Schenken laughs in recollection of this story, and then explains:
“So we were racing in ’72, a 1000km race, and the night before we went to go and have a meal somewhere as we were sick and tired of eating at the Holiday Inn. So we asked Mario Andretti where some nice restaurants were and he said there are lots of restaurants on Daytona Beach.
“We went down there and had dinner. Afterwards we noticed some cars driving up and down on the beach and Ronnie said, ‘Look you can get onto the beach there’ (I was the sucker driving), ‘Take the ramp onto the beach’. So full throttle, over the ramp, probably 70mph, onto the beach, big power slide right in front of a police car. It was a 25mph speed limit there.
“So we stopped immediately, but we had no ID on us so we went back to the police station, down into the area where the cells were with all the drunks and others down there. We were sort of stuck because we had no ID. And one of us thought, ‘Hang on now Ronnie wasn’t driving, he could go back and get the ID’, so off he went.
“But Ronnie being Ronnie went out of the carpark with the wheels spinning and suddenly there was an all-points bulletin to stop the car.
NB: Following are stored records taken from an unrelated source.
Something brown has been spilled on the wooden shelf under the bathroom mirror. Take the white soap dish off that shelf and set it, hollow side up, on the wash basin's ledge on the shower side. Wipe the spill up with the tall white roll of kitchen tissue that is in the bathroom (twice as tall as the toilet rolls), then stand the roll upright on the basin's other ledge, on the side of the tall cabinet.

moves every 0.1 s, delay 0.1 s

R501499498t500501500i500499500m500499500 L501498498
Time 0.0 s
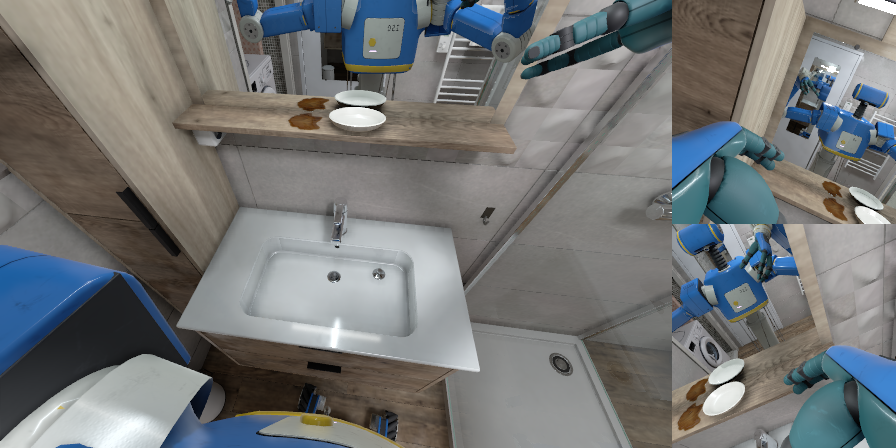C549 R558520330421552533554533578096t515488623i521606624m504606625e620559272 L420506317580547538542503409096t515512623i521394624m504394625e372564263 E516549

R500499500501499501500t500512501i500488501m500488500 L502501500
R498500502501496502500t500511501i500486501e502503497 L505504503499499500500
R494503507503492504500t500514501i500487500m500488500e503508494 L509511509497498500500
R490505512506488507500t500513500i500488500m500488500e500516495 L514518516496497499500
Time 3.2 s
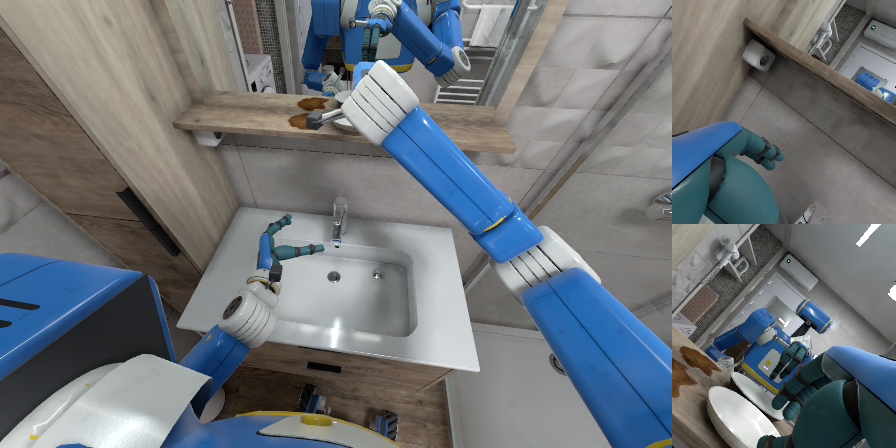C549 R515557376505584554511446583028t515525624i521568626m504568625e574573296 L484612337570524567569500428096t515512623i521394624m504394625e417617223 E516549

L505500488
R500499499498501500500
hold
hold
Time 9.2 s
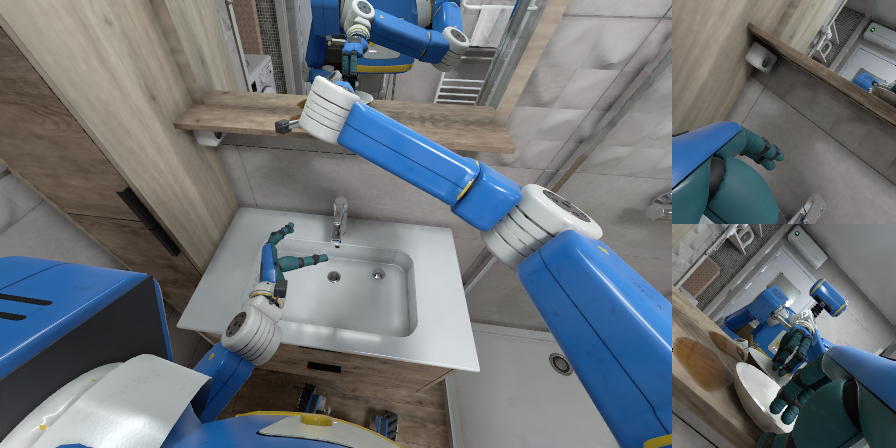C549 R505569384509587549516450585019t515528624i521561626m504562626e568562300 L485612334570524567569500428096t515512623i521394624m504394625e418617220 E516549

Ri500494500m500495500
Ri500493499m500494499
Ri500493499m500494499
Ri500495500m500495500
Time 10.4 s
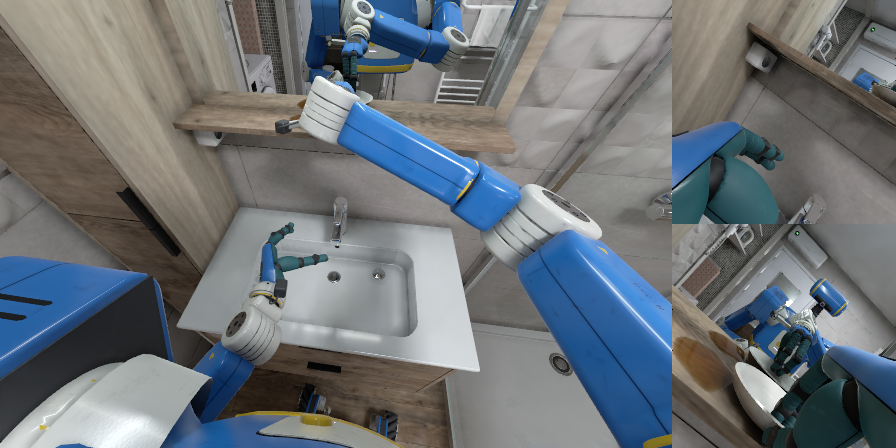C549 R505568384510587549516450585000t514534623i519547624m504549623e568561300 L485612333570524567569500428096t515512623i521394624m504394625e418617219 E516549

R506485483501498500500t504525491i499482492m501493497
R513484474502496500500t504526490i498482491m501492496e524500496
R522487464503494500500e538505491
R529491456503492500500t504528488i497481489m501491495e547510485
“So 20 minutes later he came back in, very sheepish. We were allowed a phone call so I rang Peter Schetty, the team manager, who rang Bill Franz, the owner of Daytona, and they released us.
“We got back, it was late. And we weren’t that welcome the following morning when we arrived at the track.”
When I suggest he most likely left that off his CAMS application Schenken grins cheekily, “I left that off. And lots of other stories like that.”